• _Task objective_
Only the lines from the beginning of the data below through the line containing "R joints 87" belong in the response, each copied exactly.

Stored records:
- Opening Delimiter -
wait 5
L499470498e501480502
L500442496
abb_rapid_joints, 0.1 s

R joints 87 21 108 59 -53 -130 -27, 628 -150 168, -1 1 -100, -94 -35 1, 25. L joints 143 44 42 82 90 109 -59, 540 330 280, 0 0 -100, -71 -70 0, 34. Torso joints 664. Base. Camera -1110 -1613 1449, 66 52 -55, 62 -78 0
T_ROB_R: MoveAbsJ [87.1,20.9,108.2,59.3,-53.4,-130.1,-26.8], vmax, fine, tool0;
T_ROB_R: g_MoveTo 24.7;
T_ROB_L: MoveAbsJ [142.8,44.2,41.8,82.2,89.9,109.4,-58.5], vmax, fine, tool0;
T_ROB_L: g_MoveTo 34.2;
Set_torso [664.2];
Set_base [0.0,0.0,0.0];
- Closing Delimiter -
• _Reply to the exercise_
wait 5
L499470498e501480502
L500442496
abb_rapid_joints, 0.1 s

R joints 87 21 108 59 -53 -130 -27, 628 -150 168, -1 1 -100, -94 -35 1, 25. L joints 143 44 42 82 90 109 -59, 540 330 280, 0 0 -100, -71 -70 0, 34. Torso joints 664. Base. Camera -1110 -1613 1449, 66 52 -55, 62 -78 0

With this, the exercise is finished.